Processing for server compute has gotten more general purpose for the past two decades and is seeing resurgence in built-for-purpose chips. Network equipment makers have made their own specialized chips as well as buying merchant chips of varying kinds to meet very specific switching and routing needs.
Of the chip upstarts that are competing against industry juggernaut Cisco Systems, Arista Networks stands out as the company that decided from its founding in 2009 to rely only on merchant silicon for switches and to differentiate on speed to market and software functionality and commonality across many different switch ASICs with its Linux-based Extensible Operating System, or EOS. And that approach has made Arista, which has Sun Microsystems co-founder Andy Bechtolsheim as its chief technology officer, a very successful company and a staunch competitor in the high-end datacenter market where it has chosen to participate.

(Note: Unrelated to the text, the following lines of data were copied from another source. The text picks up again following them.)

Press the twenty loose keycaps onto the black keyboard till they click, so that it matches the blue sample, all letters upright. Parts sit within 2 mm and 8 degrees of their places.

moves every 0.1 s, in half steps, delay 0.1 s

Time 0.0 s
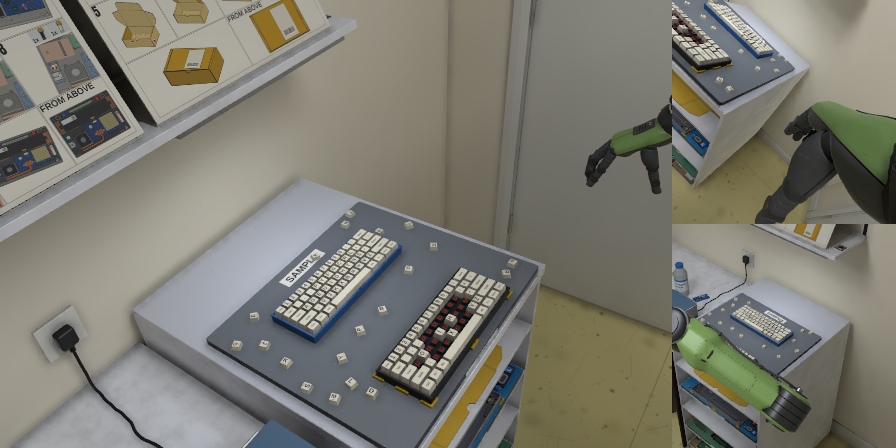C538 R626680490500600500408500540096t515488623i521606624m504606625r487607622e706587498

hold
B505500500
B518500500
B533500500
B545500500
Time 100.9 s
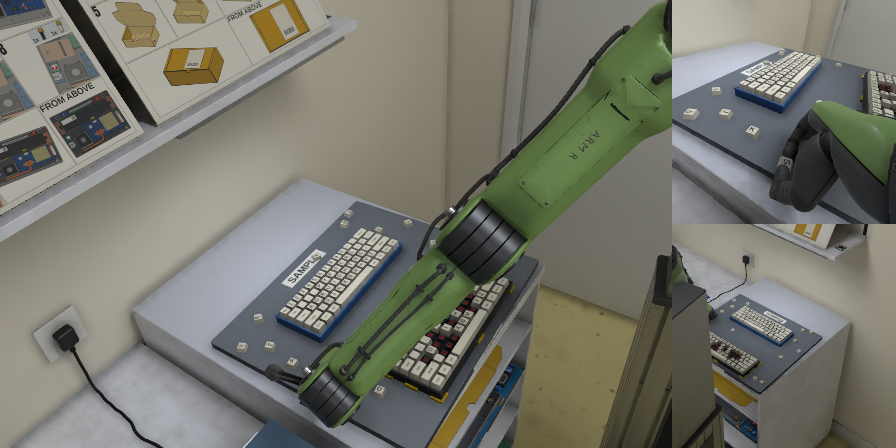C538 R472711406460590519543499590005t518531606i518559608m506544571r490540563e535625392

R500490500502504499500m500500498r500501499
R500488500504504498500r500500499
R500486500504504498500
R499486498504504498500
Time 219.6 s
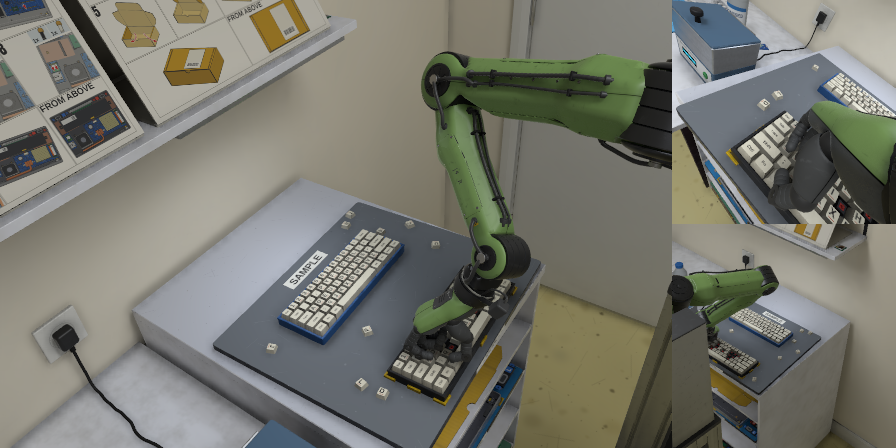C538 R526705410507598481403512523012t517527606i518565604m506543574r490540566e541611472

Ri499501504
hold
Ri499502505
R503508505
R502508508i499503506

Arista is the first company that has publicly announced support for the XP80 family of switch chips, created by XPliant and acquired soon after its launch from stealth two years ago by ARM server chip upstart Cavium, in its switch products. Arista launched its first series of switches to chase the 100 Gb/sec switch arena based on the “Tomahawk” line of ASICs from Cavium’s larger rival, Broadcom, back in September 2015, called the 7060 and 7260. The company started out using ASICs from Fulcrum Microsystems, which Intel bought back in 2013, as well as both the StrataDNX and StrataXGS lines of chips from Broadcom, which represent the bulk of the chips by count that Arista supports.
The support of the Cavium XP80 chips in the new 7160 line is important for a few reasons. First, Arista is embroiled in a patent lawsuit with Cisco Systems regarding functionality it has in its Broadcom-based switches, and the XPliant chips allow Arista to sell a switch that adheres to the 25G Ethernet standard without possibly infringing on any patents that are in dispute. It is not clear if Arista intended to use XPliant ASICs from the get-go – as far as we know, only one other switch maker has – but its history suggests that Arista will roll out switches based on a variety of merchant silicon, and indeed, if Intel had its 25G Ethernet act together (which it does not), then you could rest assured that it would have support for the kickers to the Bali and Alta chipsets, too.
The 7160 line of switches from Arista have three different variants, which all start shipping in the first quarter of next year. The 7160-32CQ has 32 ports running at 100 Gb/sec speeds that support the IEEE variant of the 25G Ethernet standard; you can, of course, use cable splitters to make links running at 50 Gb/sec or 25 Gb/sec with 64 ports or 128 ports, respectively. The 7160-48YC6 has, as the name suggests, 48 downlink ports running at 25 Gb/sec and six uplink ports running at 100 Gb/sec. If you want, you could put splitters on the 100 Gb/sec ports and create a switch with a total of 72 ports running at 25 Gb/sec. The 7160-48TC6 is also based on the XP80 chip and has 48 ports running at 10 Gb/sec (10BaseT ports) and six ports running at 100 Gb/sec.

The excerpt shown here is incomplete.